Financial Statement Analysis Flashcards
Converged standards (IFRS and US GAAP) revenue recognition process (5 steps)
1) Identify the contract with the customer
2) Identify separate/ distinct performance obligations in contract
3) Determine transaction price
4) Allocate transaction price to performance obligations
5) Recognise revenue when the entity satisfies the performance obligations
What appears on balance sheet if a sale is made on credit?
Accounts receivable ASSET on BS and revenue recognised.
What appears on balance sheet if payment is made pre exchange of g/s?
Unearned revenue liability on BS and revenue not recognised till goods transferred.
How do converged standards define a contract?
Contract: An agreement between two or more parties that specifies their obligations and rights.
Performance obligation
Performance obligation: A promise to deliver a good/ service.
A distinct good/ service must meet the following criteria (2):
1) The customer can benefit from it on its own or in combination with other readily available resources
2) the promise to transfer it can be identified separately from any other promises
A performance obligation is met over long period of time if ANY of the following conditions are met (3):
1) customer receives and benefits from g/s over time as supplier meets PO of contract (e.g service and maintenance)
2) Supplier enhances/ creates asset that the client controls over that period
3) The asset has no alternative use for the supplier and they have the right tu enforce payment for the work completed to date
Required disclosures under converged standards (4):
1) Contracts with customers by category
2) A&L related to contracts including balances and changes
3) Outstanding POs and the transaction prices allocated to them
4) Management judgements asked ti determine amount and judgment of revenue recognition, including changes to judgement
3 methods of expense recognition in accrual accounting
1) Matching principle
2) Capitalisation
3) Expensing as incurred
Matching principle
Expenses to generate revenue are recognised in the same period as the revenue
Capitalisation
Application of matching principle: Costs as capitalised as assets on BS and then expenses used D/A over useful life
Expensing as incurred
Period costs (not directly tied to revenue e.g. administrative) are expensed as incurred
How is cost of a capitalised asset allocated to the income statement (3)?

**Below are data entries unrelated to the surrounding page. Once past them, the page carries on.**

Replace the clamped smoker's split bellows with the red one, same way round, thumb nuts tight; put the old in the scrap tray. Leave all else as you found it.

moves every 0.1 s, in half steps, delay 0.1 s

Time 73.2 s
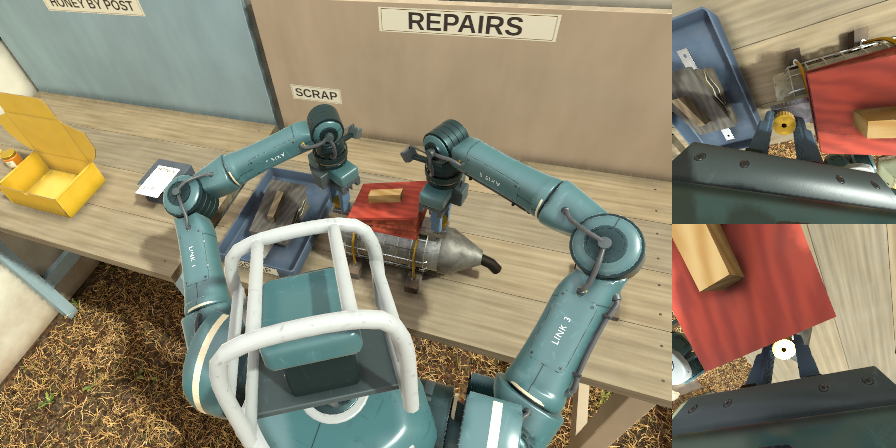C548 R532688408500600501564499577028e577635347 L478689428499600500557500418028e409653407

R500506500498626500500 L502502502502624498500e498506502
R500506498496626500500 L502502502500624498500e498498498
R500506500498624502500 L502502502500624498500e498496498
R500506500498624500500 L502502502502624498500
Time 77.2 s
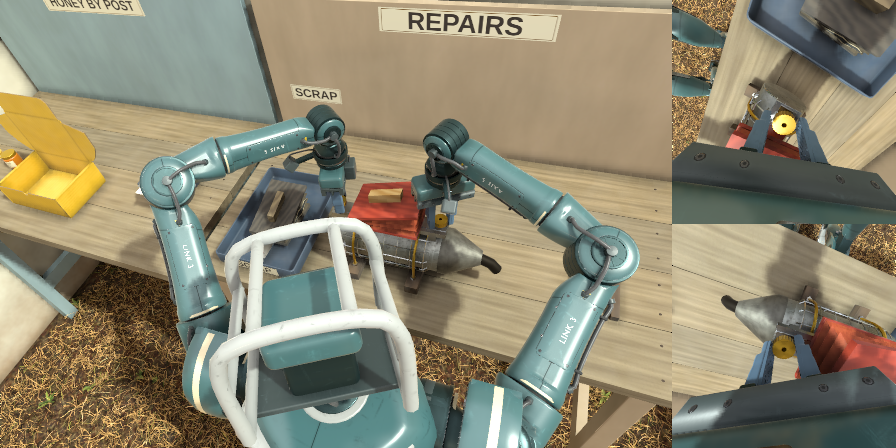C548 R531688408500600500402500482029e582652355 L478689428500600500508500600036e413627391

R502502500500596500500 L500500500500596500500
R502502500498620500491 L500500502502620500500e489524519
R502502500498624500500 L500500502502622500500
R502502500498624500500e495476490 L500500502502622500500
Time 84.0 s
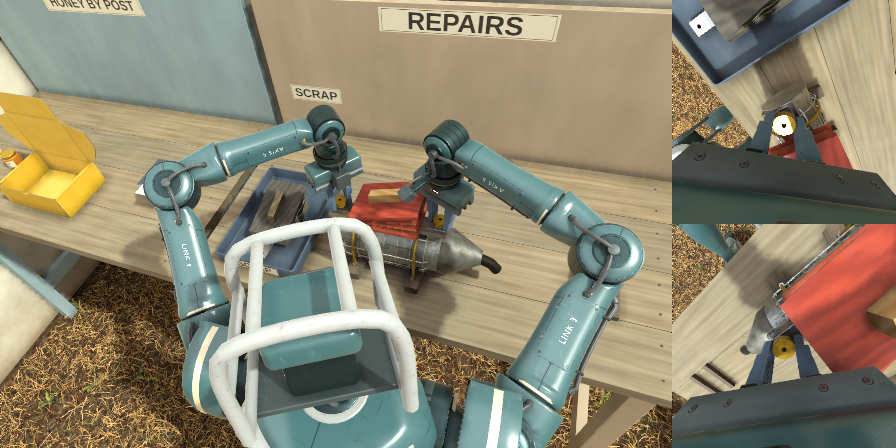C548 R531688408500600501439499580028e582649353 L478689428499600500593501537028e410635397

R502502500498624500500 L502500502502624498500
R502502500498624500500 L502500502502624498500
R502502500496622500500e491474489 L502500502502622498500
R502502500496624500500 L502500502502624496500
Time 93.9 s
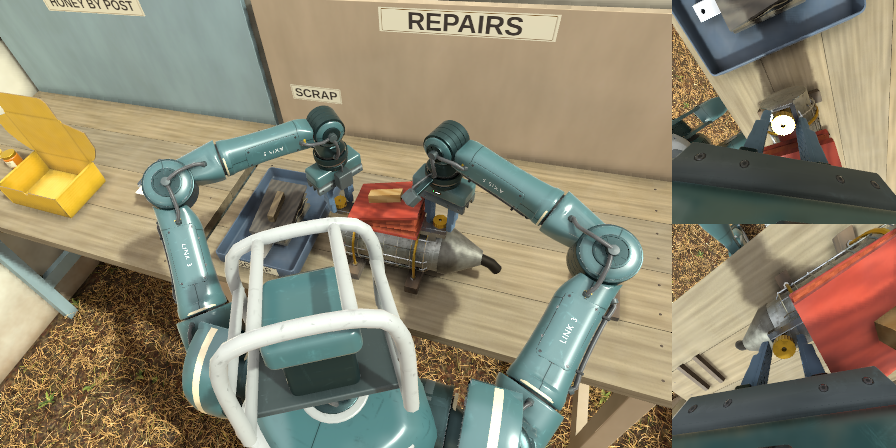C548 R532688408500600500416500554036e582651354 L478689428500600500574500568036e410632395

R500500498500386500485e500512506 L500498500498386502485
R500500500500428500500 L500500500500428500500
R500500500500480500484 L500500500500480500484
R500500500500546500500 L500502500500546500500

1) Depreciation (tangible asset)
2) Amortisation (intangible asset with finite life)
3) Depletion (natural resource)
How is cost of a capitalised asset allocated to the income statement (3)?
1) Depreciation (tangible asset)
2) Amortisation (intangible asset with finite life)
3) Depletion (natural resource)
What are tax-deductible expenses?
Tax-deductible expenses are expenses you can legally deduct from your total profits. This reduces your gross profits and hence the amount of tax you pay.